* [md-raid6-accel PATCH 07/12] md: req/comp logic for async check operations
@ 2007-12-04 11:34 Yuri Tikhonov
0 siblings, 0 replies; only message in thread
From: Yuri Tikhonov @ 2007-12-04 11:34 UTC (permalink / raw)
To: Williams, Dan J; +Cc: Neil Brown, Wolfgang Denk, Detlev Zundel, linux-raid
The STRIPE_OP_CHECK_* flags are used to trigger parities verification.
STRIPE_OP_CHECK_PP - check P-parity;
STRIPE_OP_CHECK_QP - check Q-parity.
The result of the check operation is stored to zero_sum_result (for P-parity)
and to zero_qsum_result (for Q-parity) fields of <sh>. Zero value corresponds
to the correct parity, non-zerp - to non-correct.
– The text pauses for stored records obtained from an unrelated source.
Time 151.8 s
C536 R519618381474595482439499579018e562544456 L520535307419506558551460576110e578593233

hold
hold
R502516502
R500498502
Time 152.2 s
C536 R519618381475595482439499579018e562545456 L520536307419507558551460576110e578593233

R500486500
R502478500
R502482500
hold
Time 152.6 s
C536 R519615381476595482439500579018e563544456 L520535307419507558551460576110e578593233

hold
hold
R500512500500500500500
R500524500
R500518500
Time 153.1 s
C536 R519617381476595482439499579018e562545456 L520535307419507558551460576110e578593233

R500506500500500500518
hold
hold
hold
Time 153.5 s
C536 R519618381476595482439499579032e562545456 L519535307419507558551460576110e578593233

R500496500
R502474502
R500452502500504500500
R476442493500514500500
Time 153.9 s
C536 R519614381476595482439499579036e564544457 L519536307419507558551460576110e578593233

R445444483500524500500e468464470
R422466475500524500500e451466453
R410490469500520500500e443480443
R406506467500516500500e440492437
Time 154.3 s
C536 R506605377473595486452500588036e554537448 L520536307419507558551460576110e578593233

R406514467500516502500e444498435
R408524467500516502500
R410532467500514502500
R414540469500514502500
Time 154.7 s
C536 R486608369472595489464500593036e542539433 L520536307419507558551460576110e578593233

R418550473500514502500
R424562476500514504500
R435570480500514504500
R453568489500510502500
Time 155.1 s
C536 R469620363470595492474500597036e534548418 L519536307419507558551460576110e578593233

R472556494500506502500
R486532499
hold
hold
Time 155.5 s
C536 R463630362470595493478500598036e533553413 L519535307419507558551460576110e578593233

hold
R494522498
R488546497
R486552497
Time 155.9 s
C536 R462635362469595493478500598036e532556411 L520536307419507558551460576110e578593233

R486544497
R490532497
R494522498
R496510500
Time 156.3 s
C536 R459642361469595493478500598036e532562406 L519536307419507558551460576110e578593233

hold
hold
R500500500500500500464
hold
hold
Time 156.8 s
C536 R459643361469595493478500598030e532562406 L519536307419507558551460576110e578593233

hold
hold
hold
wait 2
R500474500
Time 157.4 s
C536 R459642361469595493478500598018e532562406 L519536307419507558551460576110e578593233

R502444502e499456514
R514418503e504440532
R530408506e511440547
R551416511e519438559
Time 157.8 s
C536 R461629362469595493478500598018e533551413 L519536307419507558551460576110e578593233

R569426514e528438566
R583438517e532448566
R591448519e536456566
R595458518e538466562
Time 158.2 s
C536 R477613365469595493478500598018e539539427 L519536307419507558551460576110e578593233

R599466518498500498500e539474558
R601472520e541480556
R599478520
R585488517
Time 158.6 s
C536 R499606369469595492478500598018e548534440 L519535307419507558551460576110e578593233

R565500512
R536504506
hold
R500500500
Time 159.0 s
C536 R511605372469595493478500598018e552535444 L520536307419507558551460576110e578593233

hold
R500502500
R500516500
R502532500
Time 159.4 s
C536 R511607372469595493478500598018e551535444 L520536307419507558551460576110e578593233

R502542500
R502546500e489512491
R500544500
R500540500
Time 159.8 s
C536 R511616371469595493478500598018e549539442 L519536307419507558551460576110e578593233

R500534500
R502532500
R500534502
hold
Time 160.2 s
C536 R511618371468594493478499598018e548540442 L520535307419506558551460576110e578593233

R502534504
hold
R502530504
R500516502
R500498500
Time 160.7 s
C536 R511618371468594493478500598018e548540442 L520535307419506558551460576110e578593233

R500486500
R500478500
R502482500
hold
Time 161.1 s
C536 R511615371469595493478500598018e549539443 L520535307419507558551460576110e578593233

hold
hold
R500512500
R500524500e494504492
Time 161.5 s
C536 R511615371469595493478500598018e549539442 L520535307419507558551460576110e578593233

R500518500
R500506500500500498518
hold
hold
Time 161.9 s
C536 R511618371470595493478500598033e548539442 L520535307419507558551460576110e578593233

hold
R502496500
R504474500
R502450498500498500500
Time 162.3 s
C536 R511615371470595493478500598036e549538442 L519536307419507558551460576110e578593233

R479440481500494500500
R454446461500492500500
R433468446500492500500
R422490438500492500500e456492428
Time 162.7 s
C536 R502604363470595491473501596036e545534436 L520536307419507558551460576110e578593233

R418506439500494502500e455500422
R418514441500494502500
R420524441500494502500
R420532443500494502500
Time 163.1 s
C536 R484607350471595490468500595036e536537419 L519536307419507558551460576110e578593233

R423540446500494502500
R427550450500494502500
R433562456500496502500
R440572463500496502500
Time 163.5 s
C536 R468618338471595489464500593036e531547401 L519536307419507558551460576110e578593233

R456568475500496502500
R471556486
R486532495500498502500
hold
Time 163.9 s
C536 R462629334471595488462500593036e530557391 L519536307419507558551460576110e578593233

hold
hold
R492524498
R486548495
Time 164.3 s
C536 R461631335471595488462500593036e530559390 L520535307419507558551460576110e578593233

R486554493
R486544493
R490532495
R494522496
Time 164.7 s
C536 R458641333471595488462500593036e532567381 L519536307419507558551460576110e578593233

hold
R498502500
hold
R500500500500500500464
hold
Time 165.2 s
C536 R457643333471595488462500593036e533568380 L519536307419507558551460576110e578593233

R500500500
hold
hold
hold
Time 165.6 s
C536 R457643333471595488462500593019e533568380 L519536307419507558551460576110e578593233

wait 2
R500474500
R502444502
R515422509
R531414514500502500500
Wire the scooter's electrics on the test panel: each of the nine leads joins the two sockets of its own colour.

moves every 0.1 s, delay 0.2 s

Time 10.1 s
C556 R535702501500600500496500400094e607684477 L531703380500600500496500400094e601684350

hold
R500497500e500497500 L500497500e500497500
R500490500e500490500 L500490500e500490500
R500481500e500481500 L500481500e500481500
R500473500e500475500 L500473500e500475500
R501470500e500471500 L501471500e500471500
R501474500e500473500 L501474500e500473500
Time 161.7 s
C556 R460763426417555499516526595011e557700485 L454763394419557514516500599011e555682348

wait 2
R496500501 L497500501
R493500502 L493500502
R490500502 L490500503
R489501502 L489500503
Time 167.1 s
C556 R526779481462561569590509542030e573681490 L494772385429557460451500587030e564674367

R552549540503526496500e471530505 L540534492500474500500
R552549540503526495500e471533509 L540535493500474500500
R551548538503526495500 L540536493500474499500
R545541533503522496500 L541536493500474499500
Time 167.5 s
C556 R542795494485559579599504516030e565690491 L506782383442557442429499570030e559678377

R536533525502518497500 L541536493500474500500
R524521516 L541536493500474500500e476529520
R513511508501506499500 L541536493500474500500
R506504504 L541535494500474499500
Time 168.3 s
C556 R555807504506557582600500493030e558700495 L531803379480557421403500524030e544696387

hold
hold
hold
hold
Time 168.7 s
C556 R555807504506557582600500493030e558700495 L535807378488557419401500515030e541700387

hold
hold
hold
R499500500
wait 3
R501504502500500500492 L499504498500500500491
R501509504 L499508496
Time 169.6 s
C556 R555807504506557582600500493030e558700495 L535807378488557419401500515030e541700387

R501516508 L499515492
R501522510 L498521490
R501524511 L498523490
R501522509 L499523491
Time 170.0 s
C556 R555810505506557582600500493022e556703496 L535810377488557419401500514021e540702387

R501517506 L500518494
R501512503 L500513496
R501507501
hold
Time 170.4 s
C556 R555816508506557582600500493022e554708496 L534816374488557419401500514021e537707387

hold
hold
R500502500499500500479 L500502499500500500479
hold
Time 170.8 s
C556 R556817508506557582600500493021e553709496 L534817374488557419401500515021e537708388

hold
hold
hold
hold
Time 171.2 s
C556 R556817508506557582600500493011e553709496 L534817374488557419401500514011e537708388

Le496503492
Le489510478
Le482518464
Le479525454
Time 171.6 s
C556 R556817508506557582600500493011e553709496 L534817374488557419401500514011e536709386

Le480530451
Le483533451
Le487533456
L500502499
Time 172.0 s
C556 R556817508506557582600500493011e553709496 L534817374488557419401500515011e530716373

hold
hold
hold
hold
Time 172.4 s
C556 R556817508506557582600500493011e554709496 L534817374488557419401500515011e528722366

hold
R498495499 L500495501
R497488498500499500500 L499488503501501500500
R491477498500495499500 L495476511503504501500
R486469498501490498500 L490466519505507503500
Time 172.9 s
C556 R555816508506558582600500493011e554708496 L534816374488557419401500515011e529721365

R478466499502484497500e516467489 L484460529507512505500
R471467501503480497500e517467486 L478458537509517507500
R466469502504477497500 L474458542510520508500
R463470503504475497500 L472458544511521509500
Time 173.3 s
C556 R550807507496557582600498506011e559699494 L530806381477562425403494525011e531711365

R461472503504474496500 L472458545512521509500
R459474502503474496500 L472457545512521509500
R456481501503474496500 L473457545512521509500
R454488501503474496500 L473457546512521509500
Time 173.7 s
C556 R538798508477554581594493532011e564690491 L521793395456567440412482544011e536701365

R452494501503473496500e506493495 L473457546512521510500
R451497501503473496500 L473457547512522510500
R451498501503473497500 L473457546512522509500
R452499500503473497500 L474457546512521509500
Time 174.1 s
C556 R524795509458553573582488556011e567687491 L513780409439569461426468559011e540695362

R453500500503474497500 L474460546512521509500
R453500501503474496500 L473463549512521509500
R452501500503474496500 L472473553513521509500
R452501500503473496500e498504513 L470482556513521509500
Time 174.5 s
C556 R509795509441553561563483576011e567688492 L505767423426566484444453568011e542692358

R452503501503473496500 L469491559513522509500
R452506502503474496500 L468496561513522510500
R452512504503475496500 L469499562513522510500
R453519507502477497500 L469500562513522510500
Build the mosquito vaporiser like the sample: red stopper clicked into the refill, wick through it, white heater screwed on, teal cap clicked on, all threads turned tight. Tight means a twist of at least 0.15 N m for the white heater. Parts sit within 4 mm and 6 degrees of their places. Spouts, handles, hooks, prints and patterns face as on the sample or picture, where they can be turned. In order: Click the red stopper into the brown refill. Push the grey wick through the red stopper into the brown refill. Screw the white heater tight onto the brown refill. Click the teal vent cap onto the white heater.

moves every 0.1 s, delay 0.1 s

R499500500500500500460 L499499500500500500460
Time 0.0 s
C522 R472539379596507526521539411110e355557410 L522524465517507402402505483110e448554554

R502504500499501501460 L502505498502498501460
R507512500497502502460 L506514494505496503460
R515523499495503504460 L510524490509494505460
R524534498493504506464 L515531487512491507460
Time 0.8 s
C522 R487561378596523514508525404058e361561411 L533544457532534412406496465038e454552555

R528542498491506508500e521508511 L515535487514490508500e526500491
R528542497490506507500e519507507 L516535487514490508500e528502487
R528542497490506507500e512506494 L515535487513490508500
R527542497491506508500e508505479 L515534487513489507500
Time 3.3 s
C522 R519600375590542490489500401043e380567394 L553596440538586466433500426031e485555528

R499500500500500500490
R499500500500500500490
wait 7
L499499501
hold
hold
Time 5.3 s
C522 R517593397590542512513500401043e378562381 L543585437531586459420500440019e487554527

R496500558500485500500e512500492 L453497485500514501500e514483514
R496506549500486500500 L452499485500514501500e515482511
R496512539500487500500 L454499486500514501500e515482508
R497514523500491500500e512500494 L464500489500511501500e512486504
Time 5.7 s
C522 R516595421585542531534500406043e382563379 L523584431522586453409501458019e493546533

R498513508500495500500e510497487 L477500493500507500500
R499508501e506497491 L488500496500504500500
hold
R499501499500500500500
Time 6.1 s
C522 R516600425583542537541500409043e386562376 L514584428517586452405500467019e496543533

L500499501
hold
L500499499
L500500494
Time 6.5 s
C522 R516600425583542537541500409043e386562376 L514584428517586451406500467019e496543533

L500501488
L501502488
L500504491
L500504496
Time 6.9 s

This patch also removes spare page for RAID-6 Q-parity check since it gone
into async_pqxor() [this need for the synchronous CPU cases only; if the check
operation is being performed by DMA - there is no need in spares].
Signed-off-by: Yuri Tikhonov <yur@emcraft.com>
Signed-off-by: Mikhail Cherkashin <mike@emcraft.com>
--
diff --git a/drivers/md/raid5.c b/drivers/md/raid5.c
index f0f8d7f..9856a91 100644
--- a/drivers/md/raid5.c
+++ b/drivers/md/raid5.c
@@ -3327,62 +3327,129 @@ static void handle_parity_checks5(raid5_conf_t *conf, struct stripe_head *sh,
static void handle_parity_checks6(raid5_conf_t *conf, struct stripe_head *sh,
struct stripe_head_state *s,
- struct r6_state *r6s, struct page *tmp_page,
+ struct r6_state *r6s,
int disks)
{
- int update_p = 0, update_q = 0;
struct stripe_queue *sq = sh->sq;
- struct r5dev *dev;
int pd_idx = sq->pd_idx;
int qd_idx = r6s->qd_idx;
set_bit(STRIPE_HANDLE, &sh->state);
BUG_ON(s->failed > 2);
- BUG_ON(s->uptodate < disks);
+
/* Want to check and possibly repair P and Q.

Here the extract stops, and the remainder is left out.